Ronaldo to head UN Aids campaign

World's best player to tackle world AIDS problem

Brazilian football superstar Ronaldo is joining a United Nations Aids campaign to help stop the spread of HIV among young people.

The 21-year-old Inter Milan player, who is Fifa's world football player of the year, is to help raise awareness among young people of the importance of safer sex, and get them more involved in community initiatives to combat the global epidemic.

Around 10 million of the 30 million people with HIV worldwide are aged between 10 and 24, according to UN figures.
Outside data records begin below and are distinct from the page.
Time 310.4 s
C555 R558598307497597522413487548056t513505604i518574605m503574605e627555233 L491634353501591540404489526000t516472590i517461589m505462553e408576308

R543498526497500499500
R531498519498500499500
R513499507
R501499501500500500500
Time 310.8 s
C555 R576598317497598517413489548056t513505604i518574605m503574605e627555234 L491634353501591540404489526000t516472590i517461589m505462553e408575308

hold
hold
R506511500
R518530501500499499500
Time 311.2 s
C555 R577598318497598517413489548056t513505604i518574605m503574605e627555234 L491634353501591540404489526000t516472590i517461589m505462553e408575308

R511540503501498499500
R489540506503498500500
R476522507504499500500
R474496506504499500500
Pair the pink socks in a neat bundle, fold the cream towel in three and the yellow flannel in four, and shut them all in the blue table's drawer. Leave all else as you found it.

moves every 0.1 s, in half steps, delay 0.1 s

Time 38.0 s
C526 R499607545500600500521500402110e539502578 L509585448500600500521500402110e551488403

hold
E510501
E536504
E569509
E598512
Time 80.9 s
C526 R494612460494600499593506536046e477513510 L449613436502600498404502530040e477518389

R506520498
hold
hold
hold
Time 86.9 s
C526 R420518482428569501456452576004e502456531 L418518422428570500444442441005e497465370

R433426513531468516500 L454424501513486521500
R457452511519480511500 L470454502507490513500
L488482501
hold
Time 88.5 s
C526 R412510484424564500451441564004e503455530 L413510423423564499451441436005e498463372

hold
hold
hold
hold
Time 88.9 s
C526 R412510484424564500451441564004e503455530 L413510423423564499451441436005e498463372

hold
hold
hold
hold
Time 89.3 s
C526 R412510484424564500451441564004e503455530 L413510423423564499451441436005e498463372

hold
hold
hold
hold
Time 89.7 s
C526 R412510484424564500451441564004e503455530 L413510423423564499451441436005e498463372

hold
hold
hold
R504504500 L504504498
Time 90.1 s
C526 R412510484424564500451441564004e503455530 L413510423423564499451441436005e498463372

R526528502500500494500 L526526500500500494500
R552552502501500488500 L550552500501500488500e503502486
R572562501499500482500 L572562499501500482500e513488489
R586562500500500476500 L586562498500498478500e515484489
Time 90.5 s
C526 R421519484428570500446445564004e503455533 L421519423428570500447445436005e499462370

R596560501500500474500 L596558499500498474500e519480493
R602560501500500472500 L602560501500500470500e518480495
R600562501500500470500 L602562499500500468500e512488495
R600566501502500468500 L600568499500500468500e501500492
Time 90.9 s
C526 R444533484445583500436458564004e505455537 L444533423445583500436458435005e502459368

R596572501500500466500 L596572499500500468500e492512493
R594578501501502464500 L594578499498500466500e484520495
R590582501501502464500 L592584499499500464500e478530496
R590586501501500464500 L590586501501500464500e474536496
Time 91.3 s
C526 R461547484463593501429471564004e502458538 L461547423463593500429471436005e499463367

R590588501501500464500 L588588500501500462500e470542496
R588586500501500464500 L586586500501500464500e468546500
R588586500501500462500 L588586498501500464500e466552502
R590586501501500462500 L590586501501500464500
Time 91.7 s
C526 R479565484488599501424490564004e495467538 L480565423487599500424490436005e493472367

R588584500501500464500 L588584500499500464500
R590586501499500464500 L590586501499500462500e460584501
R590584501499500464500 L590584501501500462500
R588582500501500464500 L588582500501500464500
And five young people are infected with HIV every minute.

Play safe!

Ronaldo, who is currently training for the World Cup, is depicted on a signed UN poster bearing the message "Play Safe!".

The poster will be used by UNAIDS, a programme grouping together six major UN agencies, in its 'Force for Change: World Aids Campaign for Young People' which was launched last April.


[ image: Five young people per minute are infected with HIV]
Five young people per minute are infected with HIV
Ronaldo's role will develop after the World Cup. He said: "As a young person, I am very aware of the threat of this virus [HIV], and I believe that I can play an important role in standing up to this threat. It is up to us, the young people of the world, to make a difference."

He added that many young people mistakenly thought they could not get infected if they knew their partner. "We need to protect ourselves and our partners each and every time. When I play to win, I play safe!" he said.

Kindness

Dr Peter Piot, executive director of the UNAIDS programme, welcomed Ronaldo's involvement in the campaign.

He said: "Ronaldo has captured the imagination of young people all over the world.

"We greatly appreciate his commitment to the campaign, which we hope will motivate young people everywhere to protect themselves, their families and friends, from HIV infection and to bring kindness and help to those who are already suffering from the epidemic's impact on their lives."